Tick-borne encephalitis virus (TBEV), the most medically relevant tick-transmitted flavivirus in Eurasia, targets the host central nervous system and frequently causes severe encephalitis. The severity of TBEV-induced neuropathogenesis is highly cell-type specific and the exact mechanism responsible for such differences has not been fully described yet. Thus, we performed a comprehensive analysis of alterations in host poly-(A)/miRNA/lncRNA expression upon TBEV infection in vitro in human primary neurons (high cytopathic effect) and astrocytes (low cytopathic effect). Infection with severe but not mild TBEV strain resulted in a high neuronal death rate. In comparison, infection with either of TBEV strains in human astrocytes did not. Differential expression and splicing analyses with an in silico prediction of miRNA/mRNA/lncRNA/vd-sRNA networks found significant changes in inflammatory and immune response pathways, nervous system development and regulation of mitosis in TBEV Hypr-infected neurons.
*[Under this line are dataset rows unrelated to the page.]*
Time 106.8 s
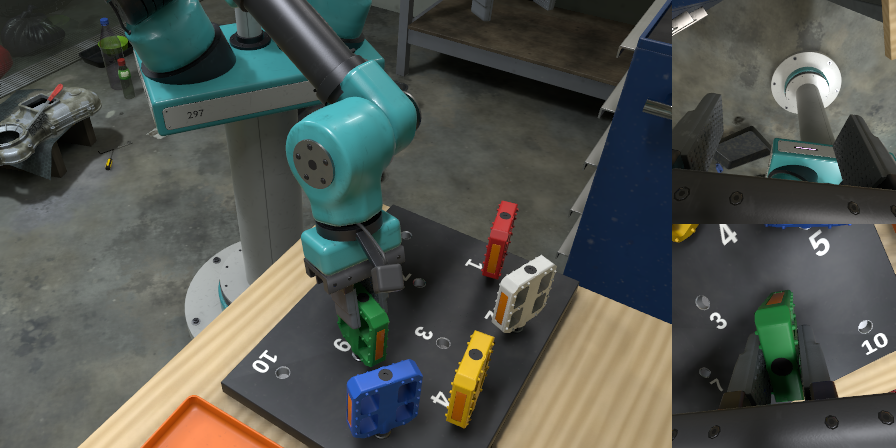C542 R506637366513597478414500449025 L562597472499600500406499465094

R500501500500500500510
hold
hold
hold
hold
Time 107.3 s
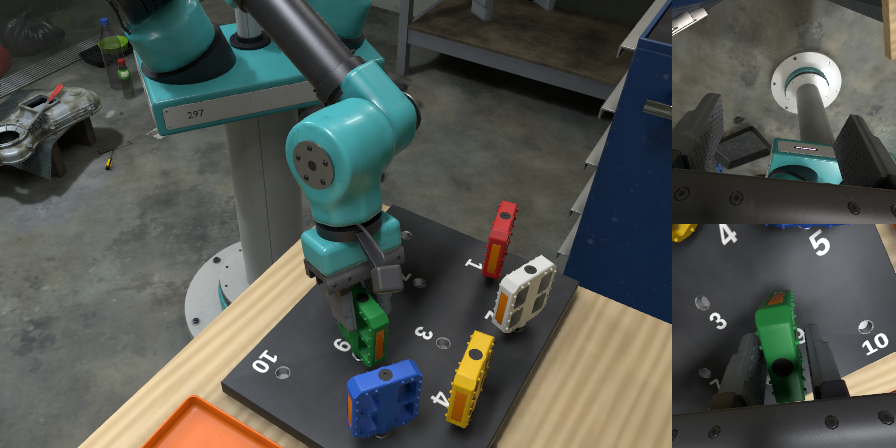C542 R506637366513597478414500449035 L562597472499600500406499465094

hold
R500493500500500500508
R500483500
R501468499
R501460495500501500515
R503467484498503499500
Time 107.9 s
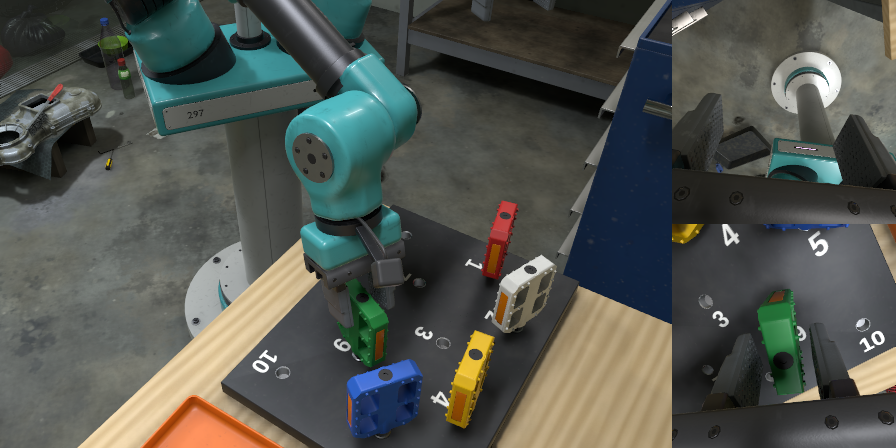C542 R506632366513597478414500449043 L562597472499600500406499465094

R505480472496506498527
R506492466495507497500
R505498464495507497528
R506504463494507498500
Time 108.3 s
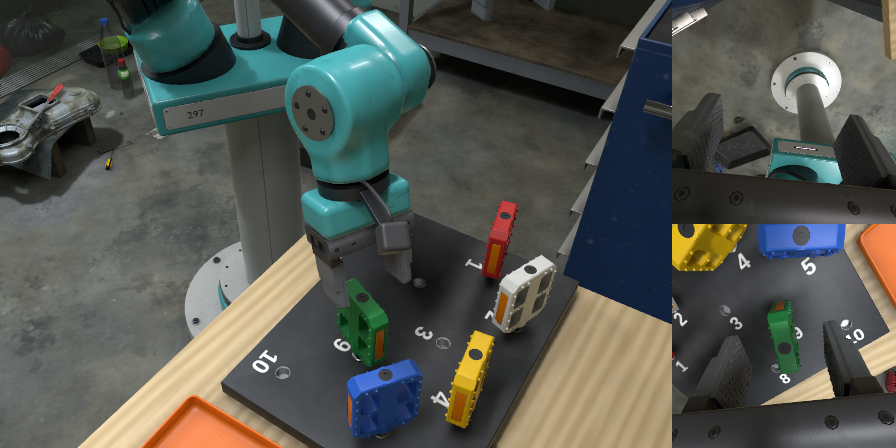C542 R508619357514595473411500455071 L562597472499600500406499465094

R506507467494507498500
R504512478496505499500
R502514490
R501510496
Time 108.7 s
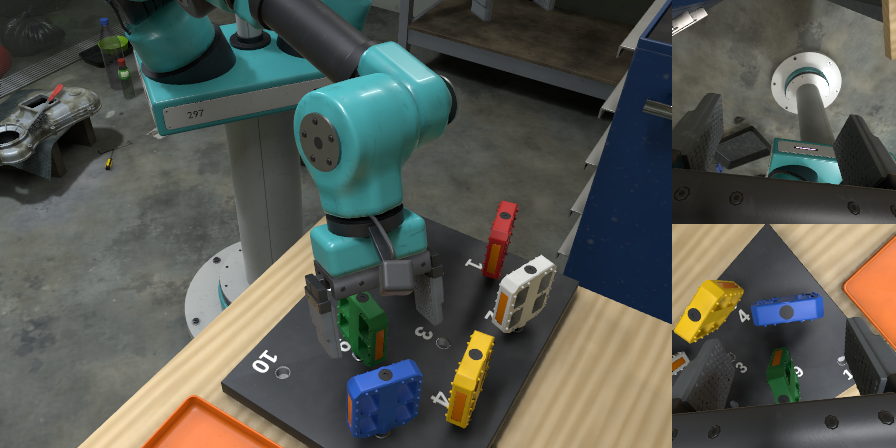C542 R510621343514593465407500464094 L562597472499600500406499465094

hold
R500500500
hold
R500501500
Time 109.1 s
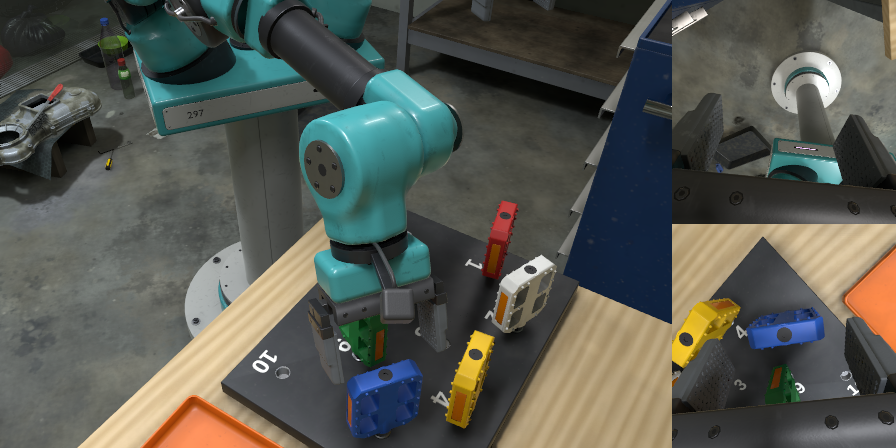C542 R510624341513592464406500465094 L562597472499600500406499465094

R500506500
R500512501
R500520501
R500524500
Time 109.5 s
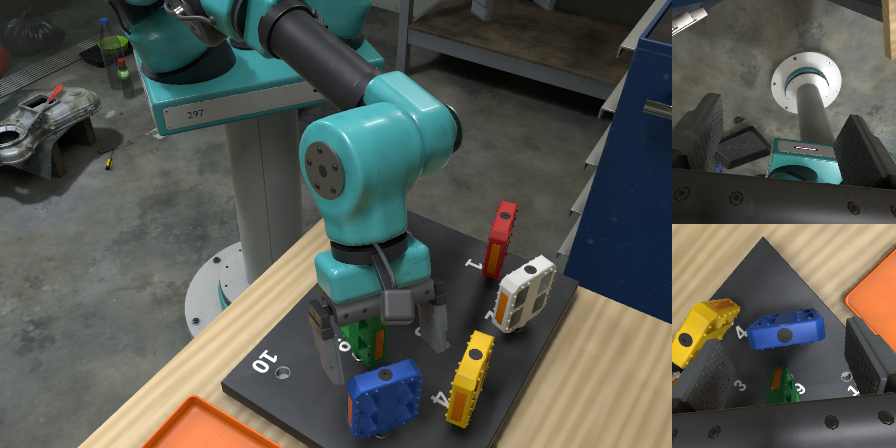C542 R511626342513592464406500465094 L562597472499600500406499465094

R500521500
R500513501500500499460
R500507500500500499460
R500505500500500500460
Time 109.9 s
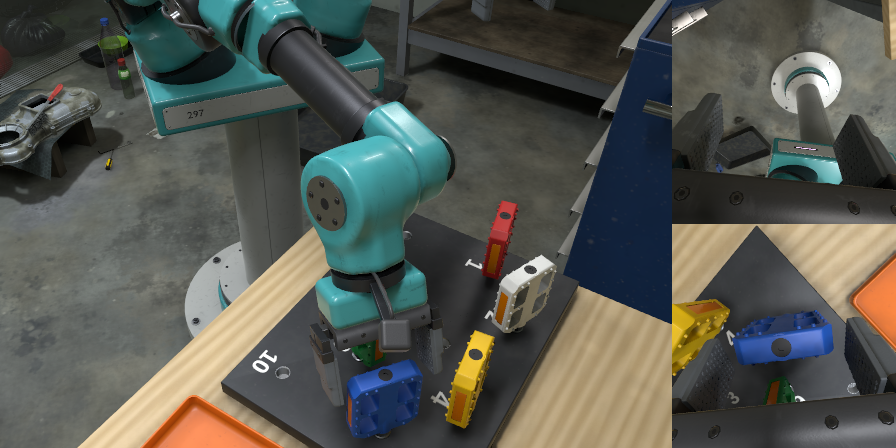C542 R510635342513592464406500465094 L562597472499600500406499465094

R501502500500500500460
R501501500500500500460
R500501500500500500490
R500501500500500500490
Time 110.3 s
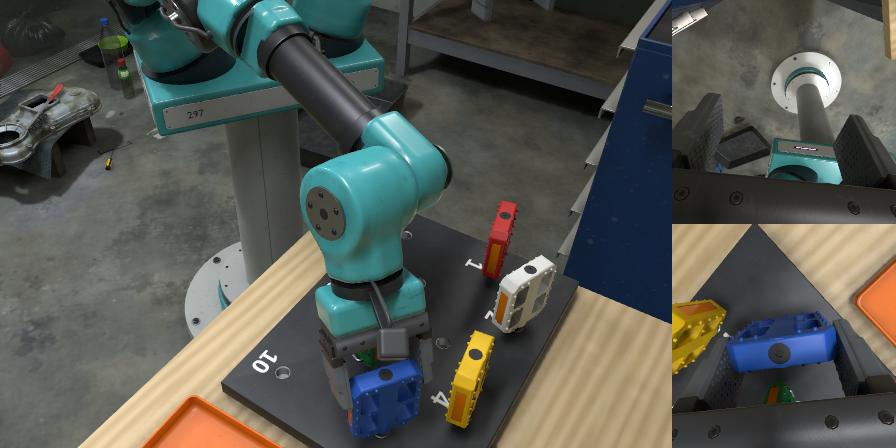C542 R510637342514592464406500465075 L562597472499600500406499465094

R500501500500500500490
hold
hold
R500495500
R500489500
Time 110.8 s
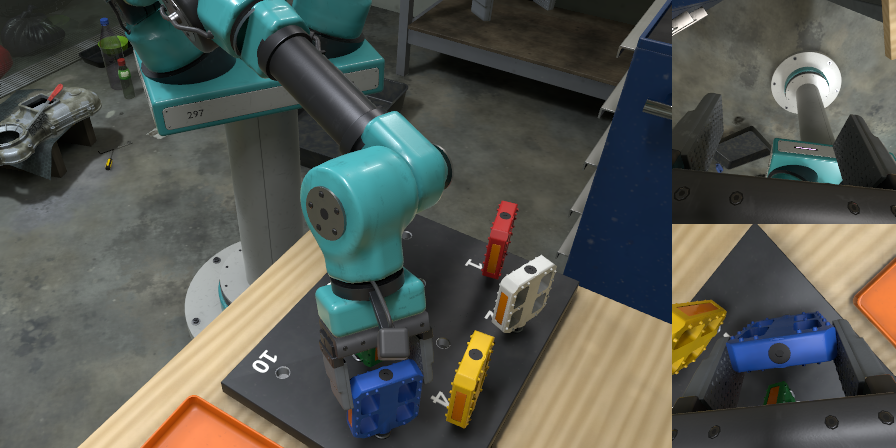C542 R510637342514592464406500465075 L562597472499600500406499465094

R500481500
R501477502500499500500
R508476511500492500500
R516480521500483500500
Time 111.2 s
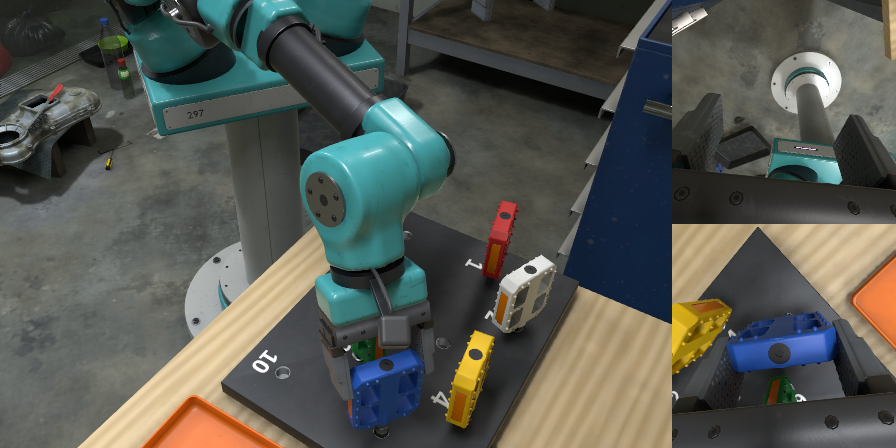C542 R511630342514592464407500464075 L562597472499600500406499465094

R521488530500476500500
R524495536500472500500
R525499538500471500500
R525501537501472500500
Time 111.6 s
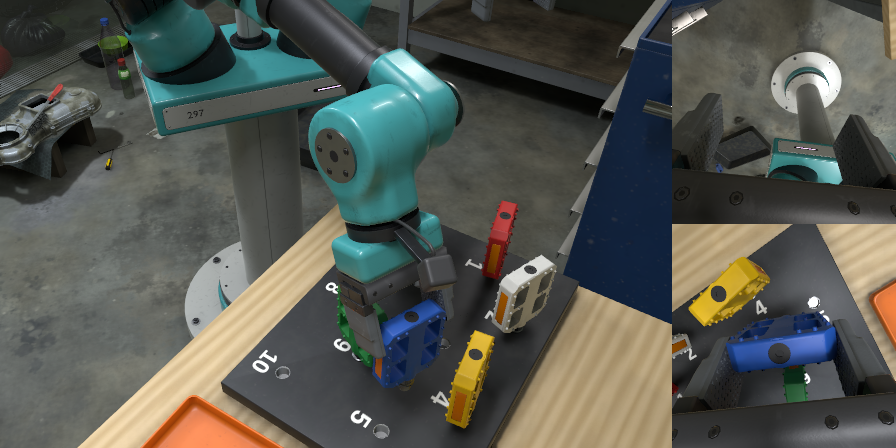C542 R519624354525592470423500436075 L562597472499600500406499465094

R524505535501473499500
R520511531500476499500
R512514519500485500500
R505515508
Candidate mechanisms responsible for the aforementioned phenomena include specific regulation of host mRNA levels via differentially expressed miRNAs/lncRNAs or vd-sRNAs mimicking endogenous miRNAs and virus-driven modulation of host pre-mRNA splicing. We suggest that these factors are responsible for the observed differences in the virulence manifestation of both TBEV strains in different cell lines. This work brings the first complex overview of alterations in the transcriptome of human astrocytes and neurons during the infection by two TBEV strains of different virulence. The resulting data could serve as a starting point for further studies dealing with the mechanism of TBEV-host interactions and the related processes of TBEV pathogenesis.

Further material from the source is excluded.